Why is a 199-year-old Beethoven score causing so much controversy?

The London auction house Sotheby’s is preparing to sell a manuscript from Ludwig van Beethoven next week on 29 November, 199 years to the day he wrote out the Allegretto in B minor for a visitor in Vienna.

Beethoven

But some doubt has been cast over the auction by an eminent Beethoven scholar, Professor Barry Cooper from Manchester University, who claims the Beethoven score is not in the hand of the composer at all. Cooper has studied Beethoven’s manuscripts for around 40 years and claims the handwriting does not match his style.
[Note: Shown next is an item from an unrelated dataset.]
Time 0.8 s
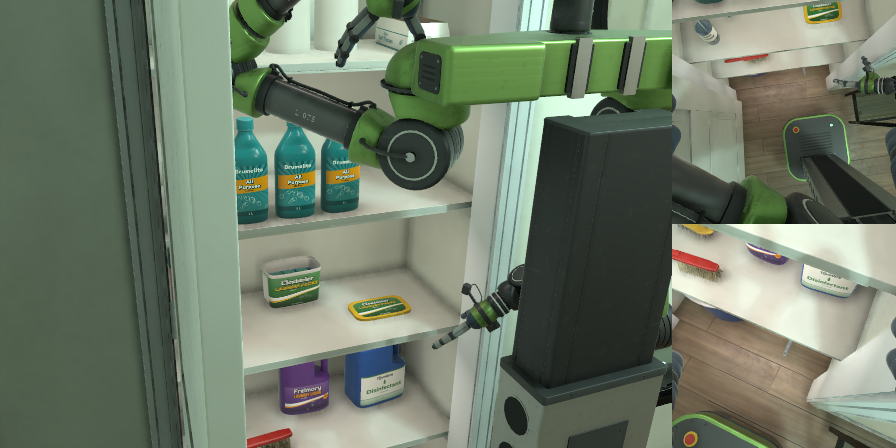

Cooper contends the score of the 23 bar piece is a copy made by someone else of Beethoven’s original, which was composed on 28 November, 1817. Sotheby’s sold the original manuscript in 1999 after it was discovered in a house in Cornwall. The Allegretto was unknown prior to that discovery.

Sotheby’s disagrees with Cooper’s assessment, arguing that other experts have validated its authenticity. On its website, it notes that this is the second version of the piece written by Beethoven. It goes on to point to certain features consistent with the first version produced the day before. “Beethoven’s slightly more polished script here, compared with the Bodmer copy of the “Allegretto”, confirms that this is the later of his two autographs.  Musically identical, the two manuscripts are also physically very similar, both being written on a bifolium with an integral blank,” Sotheby’s notes.

An interesting story to follow over the coming week and find out if either side can be proven correct.